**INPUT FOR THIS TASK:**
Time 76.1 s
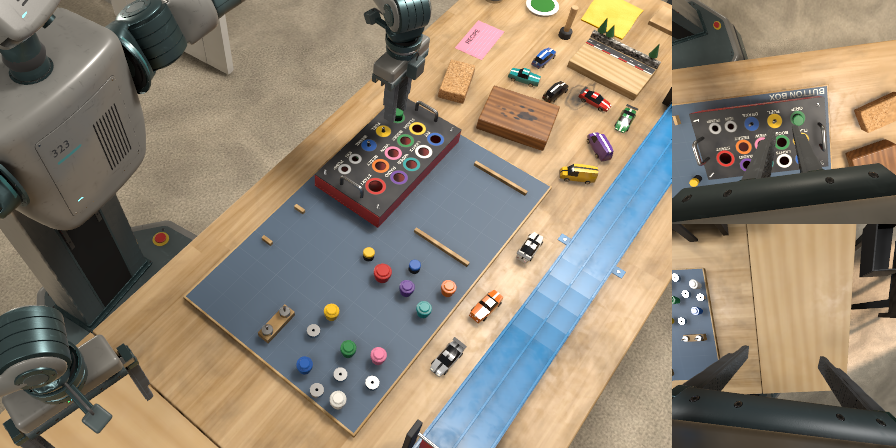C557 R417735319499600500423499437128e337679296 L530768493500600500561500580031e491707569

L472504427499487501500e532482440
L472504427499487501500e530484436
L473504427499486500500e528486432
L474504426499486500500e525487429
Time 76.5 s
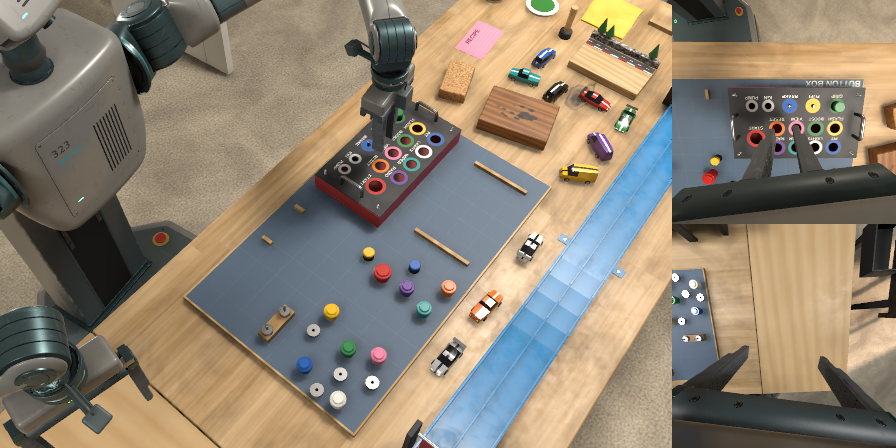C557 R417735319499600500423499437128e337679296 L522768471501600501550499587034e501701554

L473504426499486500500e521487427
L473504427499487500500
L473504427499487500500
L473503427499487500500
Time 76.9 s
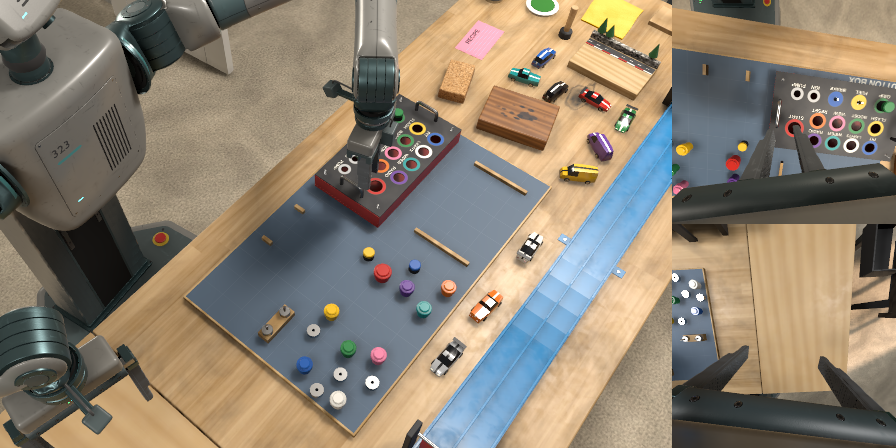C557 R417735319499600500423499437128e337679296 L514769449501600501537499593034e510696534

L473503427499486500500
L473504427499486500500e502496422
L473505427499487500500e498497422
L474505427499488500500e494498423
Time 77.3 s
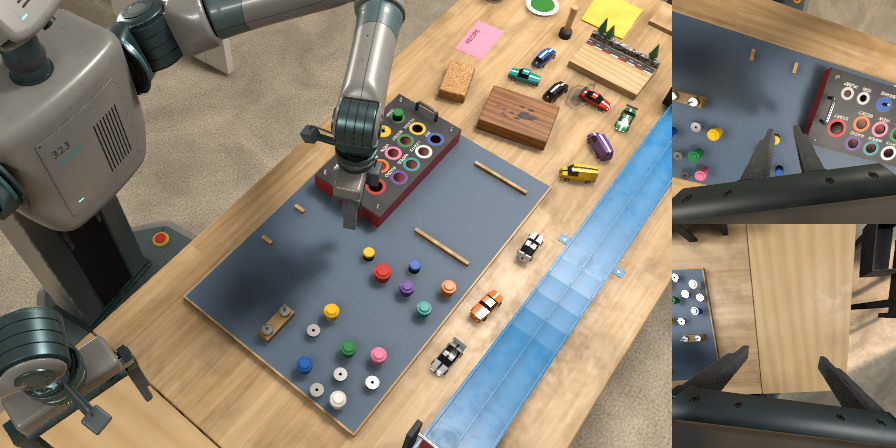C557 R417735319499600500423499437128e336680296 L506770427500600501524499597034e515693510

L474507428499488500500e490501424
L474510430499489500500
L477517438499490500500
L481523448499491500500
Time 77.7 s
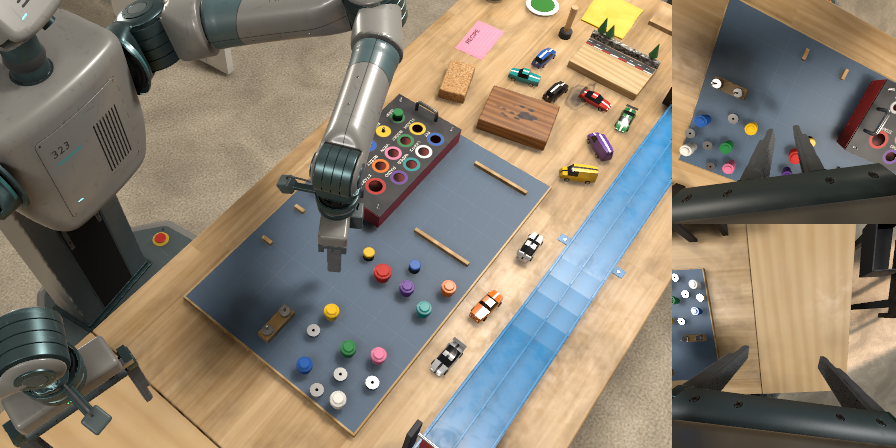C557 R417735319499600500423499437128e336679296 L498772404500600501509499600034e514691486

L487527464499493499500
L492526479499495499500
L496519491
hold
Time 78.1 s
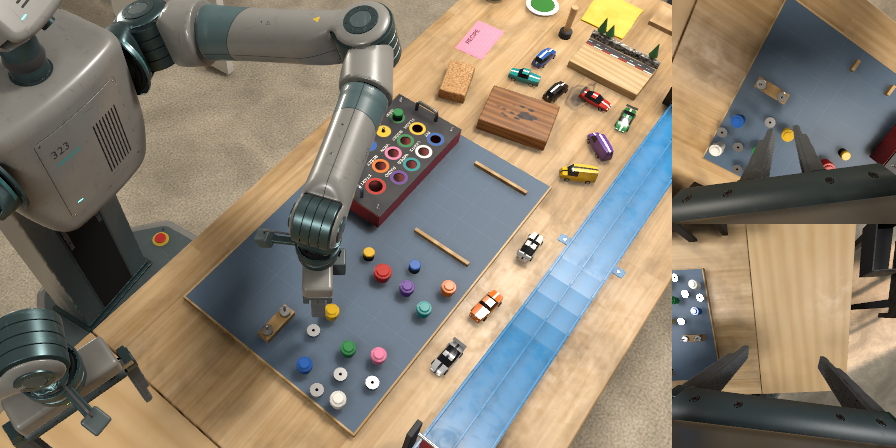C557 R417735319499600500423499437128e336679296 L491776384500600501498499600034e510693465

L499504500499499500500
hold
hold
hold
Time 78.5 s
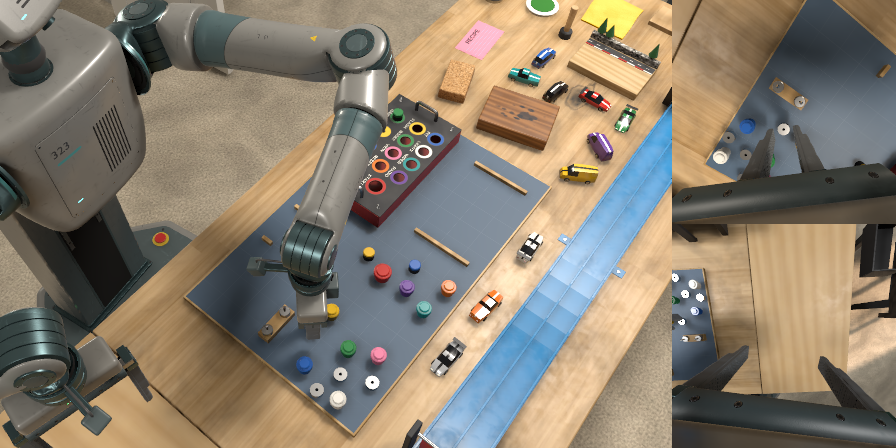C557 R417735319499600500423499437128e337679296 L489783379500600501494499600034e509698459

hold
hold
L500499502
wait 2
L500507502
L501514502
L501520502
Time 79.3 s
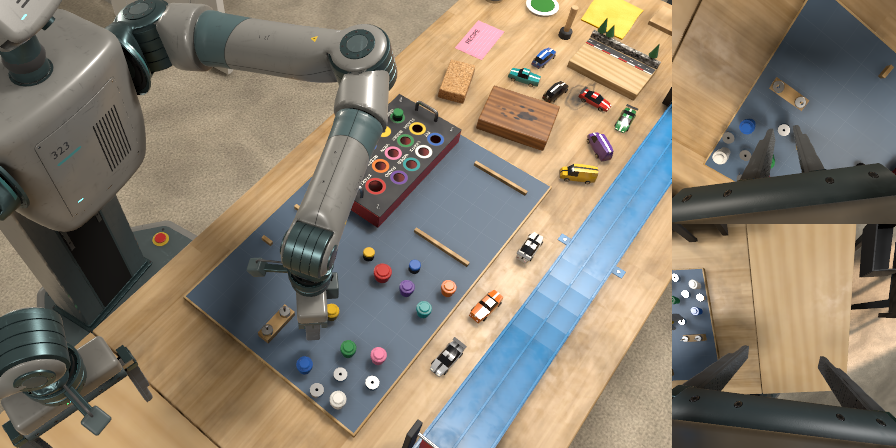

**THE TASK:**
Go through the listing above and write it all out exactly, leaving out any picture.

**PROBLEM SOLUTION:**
Time 76.1 s
C557 R417735319499600500423499437128e337679296 L530768493500600500561500580031e491707569

L472504427499487501500e532482440
L472504427499487501500e530484436
L473504427499486500500e528486432
L474504426499486500500e525487429
Time 76.5 s
C557 R417735319499600500423499437128e337679296 L522768471501600501550499587034e501701554

L473504426499486500500e521487427
L473504427499487500500
L473504427499487500500
L473503427499487500500
Time 76.9 s
C557 R417735319499600500423499437128e337679296 L514769449501600501537499593034e510696534

L473503427499486500500
L473504427499486500500e502496422
L473505427499487500500e498497422
L474505427499488500500e494498423
Time 77.3 s
C557 R417735319499600500423499437128e336680296 L506770427500600501524499597034e515693510

L474507428499488500500e490501424
L474510430499489500500
L477517438499490500500
L481523448499491500500
Time 77.7 s
C557 R417735319499600500423499437128e336679296 L498772404500600501509499600034e514691486

L487527464499493499500
L492526479499495499500
L496519491
hold
Time 78.1 s
C557 R417735319499600500423499437128e336679296 L491776384500600501498499600034e510693465

L499504500499499500500
hold
hold
hold
Time 78.5 s
C557 R417735319499600500423499437128e337679296 L489783379500600501494499600034e509698459

hold
hold
L500499502
wait 2
L500507502
L501514502
L501520502
Time 79.3 s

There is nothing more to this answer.